> but not everyone is like us

There will never be anything close to uniformity, so we must decide if we cripple freedom to protect the weak while increasing bureaucracy and authoritarianism, or allow natural selection to take its course while improving treatment of symptoms.

I'm empathetic to the struggle of addiction, which is a real and terrible thing, but I don't think we should create vague nanny laws as a solution. Even if you're an addict, personal responsibility is still a thing.

> allow natural selection to take its course while improving treatment of symptoms.

I have a feeling natural selection will take its course at the level of nations, with nations that do protect their weak surviving and the ones that let profit extractors exploit and abuse theirs dying off.

Darwinism exists at the level of nations, but I think you may have the outcome exactly backwards.

>cripple freedom to protect the weak

This is an exaggeration intended to provoke.

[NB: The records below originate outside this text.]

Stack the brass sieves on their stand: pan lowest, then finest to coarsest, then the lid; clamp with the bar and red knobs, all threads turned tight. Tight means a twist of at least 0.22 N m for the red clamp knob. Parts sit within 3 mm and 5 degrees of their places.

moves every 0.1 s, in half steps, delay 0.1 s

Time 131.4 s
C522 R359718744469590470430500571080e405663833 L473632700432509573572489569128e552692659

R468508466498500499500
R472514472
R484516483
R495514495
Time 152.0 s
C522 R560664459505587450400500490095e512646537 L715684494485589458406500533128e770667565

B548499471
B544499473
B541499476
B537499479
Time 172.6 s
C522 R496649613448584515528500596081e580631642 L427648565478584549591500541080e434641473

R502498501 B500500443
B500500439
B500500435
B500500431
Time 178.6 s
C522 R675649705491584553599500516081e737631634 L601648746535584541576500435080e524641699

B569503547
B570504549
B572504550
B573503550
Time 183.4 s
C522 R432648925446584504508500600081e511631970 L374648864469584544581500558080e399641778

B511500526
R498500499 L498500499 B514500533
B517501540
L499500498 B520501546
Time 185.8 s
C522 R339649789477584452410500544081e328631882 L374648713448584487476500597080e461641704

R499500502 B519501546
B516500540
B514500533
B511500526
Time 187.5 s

>allow natural selection to take its course

This is hideous.

>I'm empathetic to the struggle of addiction

You are very strongly implying that this is untrue.

> we must decide if we cripple freedom to protect the weak

Well, we do want to protect the weak (that's a function of society, after all), and I'm totally okay with removing infinite scrolling from social media apps (or "crippling freedom" as you put it). I don't see any significant benefit it provides to individuals or society. Indeed, it has a negative impact on both. So it sounds like a win/win.